Beberapa waktu yang lalu saya dan teman-teman mandi di sebuah sungai kecil di pegunungan Meratus (tepatnya di desa Malinau – Kab.HSS). Menjelang jam 4 sore kami bersiap-siap untuk meninggalkan tempat tersebut, namun ada satu fenomena menarik, saya melihat sekelompok udang kecil menepi ke tepi sungai. Udang-udang ini sangat mudah ditangkap, semakin lama semakin banyak udang menepi, bahkan muncul beberapa ekor kepiting seukuran”mouse“Laptop juga menepi.
Sungai kecil di Malinau yang kami kunjungi memiliki air tawar; Desa sungai mengalir diantara kaki bukit Meratus dan hutan tropis dimana banyak sungai kecil lainnya terhubung.
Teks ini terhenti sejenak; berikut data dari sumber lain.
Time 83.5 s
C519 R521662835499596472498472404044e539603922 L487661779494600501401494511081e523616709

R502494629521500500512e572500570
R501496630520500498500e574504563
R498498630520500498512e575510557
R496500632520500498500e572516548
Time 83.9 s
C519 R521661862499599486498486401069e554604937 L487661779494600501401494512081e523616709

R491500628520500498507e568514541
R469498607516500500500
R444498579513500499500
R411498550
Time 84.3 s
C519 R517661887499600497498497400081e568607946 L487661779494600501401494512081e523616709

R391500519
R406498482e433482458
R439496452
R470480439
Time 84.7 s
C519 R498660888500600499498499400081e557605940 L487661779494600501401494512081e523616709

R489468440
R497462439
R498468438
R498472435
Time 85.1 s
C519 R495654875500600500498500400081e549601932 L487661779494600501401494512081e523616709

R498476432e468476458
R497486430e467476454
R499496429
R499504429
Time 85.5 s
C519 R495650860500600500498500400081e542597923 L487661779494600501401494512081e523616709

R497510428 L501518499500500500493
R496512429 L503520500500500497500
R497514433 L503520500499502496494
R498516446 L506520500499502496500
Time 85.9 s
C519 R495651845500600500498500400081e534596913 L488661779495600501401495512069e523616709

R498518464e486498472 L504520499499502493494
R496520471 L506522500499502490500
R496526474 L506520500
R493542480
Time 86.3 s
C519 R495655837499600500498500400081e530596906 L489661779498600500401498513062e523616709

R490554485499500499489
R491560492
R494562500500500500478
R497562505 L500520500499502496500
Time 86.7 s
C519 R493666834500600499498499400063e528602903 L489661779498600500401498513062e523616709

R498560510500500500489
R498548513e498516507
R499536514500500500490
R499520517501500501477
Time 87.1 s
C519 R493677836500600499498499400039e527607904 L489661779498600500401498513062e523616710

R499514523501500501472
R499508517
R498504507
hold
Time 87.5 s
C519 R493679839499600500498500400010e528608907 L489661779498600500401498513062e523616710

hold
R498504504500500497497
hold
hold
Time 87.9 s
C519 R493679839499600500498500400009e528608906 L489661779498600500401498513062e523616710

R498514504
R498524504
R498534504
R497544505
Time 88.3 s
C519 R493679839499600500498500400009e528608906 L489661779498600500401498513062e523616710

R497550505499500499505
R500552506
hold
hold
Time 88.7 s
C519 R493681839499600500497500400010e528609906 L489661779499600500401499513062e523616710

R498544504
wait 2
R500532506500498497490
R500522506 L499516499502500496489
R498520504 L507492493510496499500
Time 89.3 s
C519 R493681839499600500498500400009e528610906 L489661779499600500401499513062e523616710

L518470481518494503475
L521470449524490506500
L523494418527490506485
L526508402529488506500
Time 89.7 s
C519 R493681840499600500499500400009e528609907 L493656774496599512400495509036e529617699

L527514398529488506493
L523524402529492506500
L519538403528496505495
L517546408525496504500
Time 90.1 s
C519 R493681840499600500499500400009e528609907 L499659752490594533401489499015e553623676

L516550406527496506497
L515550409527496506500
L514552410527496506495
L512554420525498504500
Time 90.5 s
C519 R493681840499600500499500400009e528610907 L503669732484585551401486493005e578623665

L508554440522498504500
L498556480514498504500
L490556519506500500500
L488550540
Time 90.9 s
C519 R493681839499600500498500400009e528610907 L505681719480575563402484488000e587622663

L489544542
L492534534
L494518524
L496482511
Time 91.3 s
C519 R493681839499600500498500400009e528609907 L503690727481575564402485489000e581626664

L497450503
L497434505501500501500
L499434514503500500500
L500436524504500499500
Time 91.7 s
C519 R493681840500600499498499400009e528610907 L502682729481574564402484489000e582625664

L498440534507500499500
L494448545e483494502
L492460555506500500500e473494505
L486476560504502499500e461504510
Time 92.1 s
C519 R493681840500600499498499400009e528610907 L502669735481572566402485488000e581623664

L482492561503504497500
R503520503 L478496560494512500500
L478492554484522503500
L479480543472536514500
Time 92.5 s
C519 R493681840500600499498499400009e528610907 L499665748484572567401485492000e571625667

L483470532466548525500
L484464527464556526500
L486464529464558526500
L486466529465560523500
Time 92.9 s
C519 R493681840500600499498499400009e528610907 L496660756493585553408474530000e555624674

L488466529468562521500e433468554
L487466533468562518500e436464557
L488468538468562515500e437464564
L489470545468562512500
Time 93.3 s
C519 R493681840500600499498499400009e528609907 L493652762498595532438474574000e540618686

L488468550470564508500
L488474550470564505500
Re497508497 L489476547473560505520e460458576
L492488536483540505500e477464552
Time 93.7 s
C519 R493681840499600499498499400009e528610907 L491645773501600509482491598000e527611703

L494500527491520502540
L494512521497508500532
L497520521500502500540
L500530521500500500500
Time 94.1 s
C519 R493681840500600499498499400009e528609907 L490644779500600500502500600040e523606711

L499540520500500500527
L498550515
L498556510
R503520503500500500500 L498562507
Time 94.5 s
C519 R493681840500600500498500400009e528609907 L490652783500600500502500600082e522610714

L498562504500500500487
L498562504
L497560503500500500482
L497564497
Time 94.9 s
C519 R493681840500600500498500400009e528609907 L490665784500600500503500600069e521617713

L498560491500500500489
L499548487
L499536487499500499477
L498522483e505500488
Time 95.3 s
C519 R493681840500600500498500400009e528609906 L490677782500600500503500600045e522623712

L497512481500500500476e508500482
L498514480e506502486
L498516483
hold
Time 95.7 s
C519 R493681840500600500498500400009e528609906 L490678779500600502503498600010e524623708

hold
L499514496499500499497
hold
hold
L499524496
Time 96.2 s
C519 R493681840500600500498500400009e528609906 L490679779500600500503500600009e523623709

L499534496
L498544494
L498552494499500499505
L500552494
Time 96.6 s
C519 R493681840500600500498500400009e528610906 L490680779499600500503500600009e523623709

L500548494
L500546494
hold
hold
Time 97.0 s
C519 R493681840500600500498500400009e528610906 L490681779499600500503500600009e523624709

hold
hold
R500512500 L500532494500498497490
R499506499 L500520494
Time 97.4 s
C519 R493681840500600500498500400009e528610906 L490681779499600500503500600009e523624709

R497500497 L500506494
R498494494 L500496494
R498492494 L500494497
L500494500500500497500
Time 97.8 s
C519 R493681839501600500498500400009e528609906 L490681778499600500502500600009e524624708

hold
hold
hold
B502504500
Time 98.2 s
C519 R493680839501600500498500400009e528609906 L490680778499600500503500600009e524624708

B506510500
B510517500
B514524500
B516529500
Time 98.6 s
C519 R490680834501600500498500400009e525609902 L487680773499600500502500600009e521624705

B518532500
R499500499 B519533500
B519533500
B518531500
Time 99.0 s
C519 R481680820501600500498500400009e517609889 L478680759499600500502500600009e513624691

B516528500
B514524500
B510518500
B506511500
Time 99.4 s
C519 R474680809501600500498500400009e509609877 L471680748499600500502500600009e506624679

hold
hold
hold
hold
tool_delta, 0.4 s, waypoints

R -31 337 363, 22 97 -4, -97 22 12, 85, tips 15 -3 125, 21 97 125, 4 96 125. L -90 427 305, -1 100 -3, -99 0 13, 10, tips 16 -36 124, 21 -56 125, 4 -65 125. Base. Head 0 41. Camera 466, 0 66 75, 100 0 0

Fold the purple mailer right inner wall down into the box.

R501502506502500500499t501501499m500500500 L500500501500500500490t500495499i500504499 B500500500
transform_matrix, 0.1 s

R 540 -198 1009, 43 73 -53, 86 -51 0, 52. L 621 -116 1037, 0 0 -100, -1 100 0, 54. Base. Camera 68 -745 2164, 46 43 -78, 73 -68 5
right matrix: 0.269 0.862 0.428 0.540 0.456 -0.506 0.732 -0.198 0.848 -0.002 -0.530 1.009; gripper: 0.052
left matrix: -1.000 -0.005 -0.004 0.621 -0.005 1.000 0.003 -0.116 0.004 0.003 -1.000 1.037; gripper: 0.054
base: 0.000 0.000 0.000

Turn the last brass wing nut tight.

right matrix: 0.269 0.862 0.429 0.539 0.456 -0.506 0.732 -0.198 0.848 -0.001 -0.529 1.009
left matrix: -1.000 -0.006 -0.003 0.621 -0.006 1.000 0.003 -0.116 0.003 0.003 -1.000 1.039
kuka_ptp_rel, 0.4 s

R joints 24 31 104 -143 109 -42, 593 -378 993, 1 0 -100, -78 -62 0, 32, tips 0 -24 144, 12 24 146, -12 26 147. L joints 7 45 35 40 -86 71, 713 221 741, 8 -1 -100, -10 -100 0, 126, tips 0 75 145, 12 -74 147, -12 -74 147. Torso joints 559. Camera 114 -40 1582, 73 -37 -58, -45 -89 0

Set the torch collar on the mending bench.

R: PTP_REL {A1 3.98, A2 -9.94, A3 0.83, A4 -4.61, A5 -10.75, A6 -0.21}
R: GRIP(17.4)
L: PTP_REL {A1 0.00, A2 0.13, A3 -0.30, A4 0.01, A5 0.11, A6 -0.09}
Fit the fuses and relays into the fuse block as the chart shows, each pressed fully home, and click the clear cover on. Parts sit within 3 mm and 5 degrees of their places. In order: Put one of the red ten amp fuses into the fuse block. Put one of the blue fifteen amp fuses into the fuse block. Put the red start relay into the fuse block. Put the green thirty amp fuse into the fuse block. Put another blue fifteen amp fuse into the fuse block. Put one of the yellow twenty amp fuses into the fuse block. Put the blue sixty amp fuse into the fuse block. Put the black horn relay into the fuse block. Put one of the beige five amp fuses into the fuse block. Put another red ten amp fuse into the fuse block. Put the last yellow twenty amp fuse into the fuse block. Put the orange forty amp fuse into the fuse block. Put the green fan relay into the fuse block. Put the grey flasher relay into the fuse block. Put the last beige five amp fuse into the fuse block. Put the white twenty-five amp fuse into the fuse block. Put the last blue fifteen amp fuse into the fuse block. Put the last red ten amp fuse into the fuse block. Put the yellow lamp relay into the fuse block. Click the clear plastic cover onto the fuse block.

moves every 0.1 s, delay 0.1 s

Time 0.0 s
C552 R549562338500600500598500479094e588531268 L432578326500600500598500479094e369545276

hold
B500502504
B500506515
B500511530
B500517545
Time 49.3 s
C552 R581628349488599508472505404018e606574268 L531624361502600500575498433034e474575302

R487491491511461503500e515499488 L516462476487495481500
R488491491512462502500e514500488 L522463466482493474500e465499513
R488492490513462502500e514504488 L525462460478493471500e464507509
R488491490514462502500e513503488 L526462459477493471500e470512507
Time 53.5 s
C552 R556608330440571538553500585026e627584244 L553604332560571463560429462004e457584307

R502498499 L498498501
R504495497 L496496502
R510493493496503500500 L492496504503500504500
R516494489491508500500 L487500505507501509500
Sesampainya di rumah, tepatnya setelah makan malam saya menceritakan kepada ibu saya tentang fenomena unik yang saya jumpai di sungai di desa Malinau. Ibuku adalah seorang wanita tangguh yang memiliki pluralitas darah campuran yang berasal dari berbagai etnis. Ia dibesarkan di Hulu Tabalong, tepatnya di Desa Nunding, tempat tinggal terakhir suku Dayak Abal. Ia merupakan generasi terakhir yang mewarisi gen Dayak Abal yang berada di ambang kepunahan. Namun, ia dibesarkan dengan tradisi Banjar Hulu Sungai yang kental karena memiliki garis keturunan Banjar (Hulu) Batang Banyu dari wilayah Kalua dari neneknya. Sesekali ia juga fasih berbahasa Jawa, kata sang ibu, ia mengetahui hal itu karena kakeknya berasal dari daerah Surakarta (Solo) yang datang ke Desa Bongkang (Tabalong) saat industri perkebunan tembakau ramai pada masa penjajahan.
Kehidupan masa kecilnya di Tabalong Hulu yang masih jauh dari dijamah raksasa pertambangan membuatnya banyak mengenal kearifan lokal, pengetahuan alam, kearifan lokal dan budaya. setelah mendengar cerita saya, Ibu tersenyum lalu menjelaskan kejadian “aneh” tersebut kepada saya dari sudut pandang “kearifan lokal”, Ibu mengatakan bahwa fenomena ini biasa terjadi di sungai-sungai kecil di pegunungan. Masyarakat adat di masa lalu melihat fenomena ini sebagai tanda alam bahwa air akan segera naik, air yang dalam (tinggi) akan lewat di sana dalam beberapa hari ke depan, hewan-hewan itu seolah mengalah dan melindungi diri jika tiba-tiba air dalam jumlah besar datang. Saya setengah percaya dan tidak, itu bisa saja “sesuai logika” orang terlebih dahulu.
Hampir lima hari kemudian, Gunung Meratus Amandit dan Kota Kandangan diguyur hujan cukup lama. Saya mendengar kabar bahwa air dengan volume besar mulai masuk ke sungai Amandit (sungai utama yang membelah kota Kandangan), beberapa desa di pegunungan Meratus dilanda banjir dan mengalami banjir bandang dan benar saja salah satunya di Malinau Desa, sungai yang saya kunjungi Beberapa waktu lalu, menurut informasi, ketinggian air di sana lebih tinggi dari tepian sungai. Sejenak saya berpikir, ada benarnya “tanda-tanda alam” yang dikatakan ibu saya beberapa hari sebelumnya. Tidak sampai disitu saja, sebelumnya pada malam hari ketika saya pergi ke belakang rumah untuk mematikan kran air, tiba-tiba saya dikejutkan dengan segerombolan semut. Katikih Semut Salimbada (Lasius Fuliginosusa) merupakan kelompok semut “galak” yang sering dihindari oleh masyarakat Kalimantan Selatan karena gigitannya yang sangat menyakitkan.
Perilaku aneh sekelompok semut Katikih ini membuat saya heran dan agak ngeri. Biasanya semut katikih berjalan dalam garis lurus seperti pasukan tentara. Namun kali ini sedikit berbeda, semut katikih sedikit bertebaran, tidak berjejer memenuhi area di depan saya dan tentunya pemandangan yang relatif menyeramkan. Alhasil untuk sementara saya tunda niat mematikan kran air di belakang rumah.